JAKARTA (!) – Kepala Kepolisian Republik Indonesia Jenderal Polisi Prof. H. Muhammad Tito Karnavian menyatakan pembentukan Satuan Tugas anti money politic atau politik uang pada Pilkada 2018 akan dititikberatkan kepada Operasi Tangkap Tangan (OTT).
“Jadi satgas money politik ini ya lebih kepada OTT, misalnya mohon maaf ada yang bayar ke KPU, bayar ke Bawaslu. kepala Daerah yang dia masih menjabat, nggak jelas uangnya tapi dalam jumlah besar disawer misalnya. Itu pasti kita selidiki,” kata Jenderal Pol Tito Karnavian di PTIK, Jakarta Selatan, Selasa (09/01).

Mantan Kapolda Metro Jaya ini menyebutkan untuk masalah teknik dalam pembuatan satgas ini akan diterangkan oleh Kabareskrim. Menurutnya satgas ini dibentuk dengan anggota gabungan dari beberapa Polda.
“Setelah itu nanti akan kita undang ketua KPK karena ini kan menindaklanjuti pembicaraan dengan pimpinan KPK sebelumnya.

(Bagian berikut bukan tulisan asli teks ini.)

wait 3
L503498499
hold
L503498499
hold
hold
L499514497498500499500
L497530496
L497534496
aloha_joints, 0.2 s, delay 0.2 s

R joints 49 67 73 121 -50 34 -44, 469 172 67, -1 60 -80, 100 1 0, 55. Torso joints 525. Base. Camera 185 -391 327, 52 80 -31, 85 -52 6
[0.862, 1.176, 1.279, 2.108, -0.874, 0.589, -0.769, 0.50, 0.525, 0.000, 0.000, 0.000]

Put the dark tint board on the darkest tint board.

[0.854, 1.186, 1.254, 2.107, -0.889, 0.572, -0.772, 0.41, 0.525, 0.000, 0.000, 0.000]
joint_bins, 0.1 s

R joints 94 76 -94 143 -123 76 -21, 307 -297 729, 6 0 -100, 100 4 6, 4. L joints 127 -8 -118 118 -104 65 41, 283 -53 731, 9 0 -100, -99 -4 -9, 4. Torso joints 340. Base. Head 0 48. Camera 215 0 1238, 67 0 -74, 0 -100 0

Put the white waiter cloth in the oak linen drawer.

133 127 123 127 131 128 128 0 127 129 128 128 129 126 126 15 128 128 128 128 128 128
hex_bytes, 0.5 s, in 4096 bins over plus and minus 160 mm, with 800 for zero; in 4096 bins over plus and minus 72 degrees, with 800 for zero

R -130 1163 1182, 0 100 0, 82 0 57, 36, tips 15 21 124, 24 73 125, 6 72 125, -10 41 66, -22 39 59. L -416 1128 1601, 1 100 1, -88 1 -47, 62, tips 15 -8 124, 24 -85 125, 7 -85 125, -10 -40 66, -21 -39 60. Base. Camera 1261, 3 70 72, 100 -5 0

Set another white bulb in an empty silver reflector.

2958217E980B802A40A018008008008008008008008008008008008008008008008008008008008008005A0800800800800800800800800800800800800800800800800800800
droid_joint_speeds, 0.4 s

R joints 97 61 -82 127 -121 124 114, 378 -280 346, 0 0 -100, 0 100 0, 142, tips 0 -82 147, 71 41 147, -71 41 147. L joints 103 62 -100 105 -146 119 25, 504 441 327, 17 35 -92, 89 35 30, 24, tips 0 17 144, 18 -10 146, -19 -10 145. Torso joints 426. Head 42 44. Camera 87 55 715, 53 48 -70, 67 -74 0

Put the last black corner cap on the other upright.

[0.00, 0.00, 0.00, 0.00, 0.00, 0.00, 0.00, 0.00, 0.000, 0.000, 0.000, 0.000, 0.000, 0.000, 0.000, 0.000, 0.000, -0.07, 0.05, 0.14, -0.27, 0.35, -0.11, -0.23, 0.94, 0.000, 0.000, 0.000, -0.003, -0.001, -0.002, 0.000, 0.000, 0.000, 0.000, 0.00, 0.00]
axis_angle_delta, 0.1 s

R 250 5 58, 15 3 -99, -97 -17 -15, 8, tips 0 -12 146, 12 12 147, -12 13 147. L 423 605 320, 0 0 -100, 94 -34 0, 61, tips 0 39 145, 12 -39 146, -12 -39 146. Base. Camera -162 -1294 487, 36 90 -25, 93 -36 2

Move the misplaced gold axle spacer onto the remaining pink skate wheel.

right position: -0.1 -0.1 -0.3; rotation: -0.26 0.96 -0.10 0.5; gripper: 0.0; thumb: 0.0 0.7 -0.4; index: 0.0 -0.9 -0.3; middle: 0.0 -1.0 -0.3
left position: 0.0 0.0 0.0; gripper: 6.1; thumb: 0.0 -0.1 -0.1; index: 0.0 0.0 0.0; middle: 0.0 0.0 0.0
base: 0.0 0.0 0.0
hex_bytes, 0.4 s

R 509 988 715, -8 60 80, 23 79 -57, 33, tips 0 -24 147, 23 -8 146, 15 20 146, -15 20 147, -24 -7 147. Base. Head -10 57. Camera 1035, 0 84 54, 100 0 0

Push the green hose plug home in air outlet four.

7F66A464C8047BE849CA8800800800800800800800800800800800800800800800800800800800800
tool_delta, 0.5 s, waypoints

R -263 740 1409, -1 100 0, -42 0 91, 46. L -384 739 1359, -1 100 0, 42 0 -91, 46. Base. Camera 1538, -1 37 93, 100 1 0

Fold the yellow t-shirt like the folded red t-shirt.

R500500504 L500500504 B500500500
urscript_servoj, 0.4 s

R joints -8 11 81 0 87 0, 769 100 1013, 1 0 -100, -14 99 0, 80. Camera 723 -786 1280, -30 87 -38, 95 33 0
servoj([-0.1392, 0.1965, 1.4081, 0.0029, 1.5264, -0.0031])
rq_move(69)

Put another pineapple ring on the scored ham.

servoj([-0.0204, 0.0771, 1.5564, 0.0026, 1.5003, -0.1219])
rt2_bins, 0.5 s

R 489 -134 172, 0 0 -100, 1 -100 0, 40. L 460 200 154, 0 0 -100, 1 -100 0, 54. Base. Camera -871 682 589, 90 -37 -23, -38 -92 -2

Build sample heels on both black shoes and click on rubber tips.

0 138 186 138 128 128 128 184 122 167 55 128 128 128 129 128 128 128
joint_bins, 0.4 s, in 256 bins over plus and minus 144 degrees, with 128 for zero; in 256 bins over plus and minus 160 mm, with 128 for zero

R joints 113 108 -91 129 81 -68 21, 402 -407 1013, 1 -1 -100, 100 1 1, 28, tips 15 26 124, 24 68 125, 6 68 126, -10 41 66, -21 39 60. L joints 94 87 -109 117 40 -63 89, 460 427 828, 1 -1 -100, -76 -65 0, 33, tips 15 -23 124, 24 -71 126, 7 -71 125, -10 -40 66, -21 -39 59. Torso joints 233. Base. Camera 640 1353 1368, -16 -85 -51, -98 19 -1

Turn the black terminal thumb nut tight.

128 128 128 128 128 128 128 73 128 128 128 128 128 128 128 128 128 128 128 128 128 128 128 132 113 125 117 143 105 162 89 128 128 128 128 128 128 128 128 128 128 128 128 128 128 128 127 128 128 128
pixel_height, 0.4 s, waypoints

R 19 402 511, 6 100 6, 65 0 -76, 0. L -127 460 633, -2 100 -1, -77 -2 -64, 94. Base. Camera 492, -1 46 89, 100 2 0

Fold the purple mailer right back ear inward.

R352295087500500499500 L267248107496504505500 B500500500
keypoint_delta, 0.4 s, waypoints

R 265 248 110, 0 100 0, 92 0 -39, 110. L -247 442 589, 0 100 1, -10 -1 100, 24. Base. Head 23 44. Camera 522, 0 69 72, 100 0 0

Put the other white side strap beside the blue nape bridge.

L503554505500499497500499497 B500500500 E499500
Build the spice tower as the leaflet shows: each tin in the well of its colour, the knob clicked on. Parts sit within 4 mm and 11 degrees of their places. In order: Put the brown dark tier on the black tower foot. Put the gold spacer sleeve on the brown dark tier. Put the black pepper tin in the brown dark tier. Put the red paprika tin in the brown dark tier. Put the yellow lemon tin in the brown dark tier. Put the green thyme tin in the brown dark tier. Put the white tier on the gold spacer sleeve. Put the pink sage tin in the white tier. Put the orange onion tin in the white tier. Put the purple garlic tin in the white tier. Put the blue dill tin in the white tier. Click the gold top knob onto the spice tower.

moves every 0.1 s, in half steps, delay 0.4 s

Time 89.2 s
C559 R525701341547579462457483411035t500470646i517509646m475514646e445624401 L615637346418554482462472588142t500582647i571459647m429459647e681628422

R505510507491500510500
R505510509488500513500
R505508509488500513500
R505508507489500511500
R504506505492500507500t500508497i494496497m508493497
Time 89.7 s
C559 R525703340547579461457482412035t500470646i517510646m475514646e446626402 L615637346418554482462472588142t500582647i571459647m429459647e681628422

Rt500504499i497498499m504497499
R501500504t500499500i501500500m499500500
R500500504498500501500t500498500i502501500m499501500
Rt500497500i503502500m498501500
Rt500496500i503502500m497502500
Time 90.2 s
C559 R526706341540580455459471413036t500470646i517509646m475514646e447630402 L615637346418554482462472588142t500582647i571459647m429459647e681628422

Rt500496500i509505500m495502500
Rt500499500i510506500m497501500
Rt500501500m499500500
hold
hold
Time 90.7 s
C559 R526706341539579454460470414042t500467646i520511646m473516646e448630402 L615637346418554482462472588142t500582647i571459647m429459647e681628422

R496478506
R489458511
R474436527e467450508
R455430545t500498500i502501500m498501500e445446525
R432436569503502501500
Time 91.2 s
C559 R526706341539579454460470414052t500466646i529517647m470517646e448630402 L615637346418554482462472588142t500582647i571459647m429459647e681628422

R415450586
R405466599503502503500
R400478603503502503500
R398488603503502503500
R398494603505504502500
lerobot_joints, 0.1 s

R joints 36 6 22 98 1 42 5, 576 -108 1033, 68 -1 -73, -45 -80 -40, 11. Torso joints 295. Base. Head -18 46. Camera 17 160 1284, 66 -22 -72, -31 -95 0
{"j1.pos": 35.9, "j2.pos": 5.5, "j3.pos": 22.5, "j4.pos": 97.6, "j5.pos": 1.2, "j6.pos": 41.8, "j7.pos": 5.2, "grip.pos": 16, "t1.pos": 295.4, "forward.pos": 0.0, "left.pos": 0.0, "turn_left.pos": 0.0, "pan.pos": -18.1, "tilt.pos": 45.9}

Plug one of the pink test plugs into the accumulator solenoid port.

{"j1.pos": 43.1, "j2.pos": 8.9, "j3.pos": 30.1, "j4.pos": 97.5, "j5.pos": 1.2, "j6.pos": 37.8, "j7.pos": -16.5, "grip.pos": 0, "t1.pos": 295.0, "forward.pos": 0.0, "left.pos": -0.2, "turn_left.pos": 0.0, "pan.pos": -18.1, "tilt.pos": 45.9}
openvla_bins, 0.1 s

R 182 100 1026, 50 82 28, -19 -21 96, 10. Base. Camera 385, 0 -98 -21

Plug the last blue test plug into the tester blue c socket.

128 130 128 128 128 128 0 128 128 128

Kita undang untuk datang dan nanti kita bagi tugas,” sambung Tito.
Lebih lanjut, dalam membentuk satuan tugas anti money politic atau politik uang ini, Kapolri menerangkan bergantung dari kesiapan Kabareskrim Komisaris Jenderal Polisi Ari Dono Sukmanto.
“Ya sesiapnya Kabareskrim. Saya dengar kabareskrim sedang mengupayakan minggu ini membentuk satgasnya. Anggarannya sudah ada. Kemudian mungkin minggu depan kita undang KPK,” pungkas Tito.
Sebelumnya, pada Rabu (03/01) Kapolri mengatakan satgas money politic perlu dibentuk tahun ini dalam rangka pesta demokrasi. Tito menjelaskan satgas ini terdiri dari Polri dan KPK.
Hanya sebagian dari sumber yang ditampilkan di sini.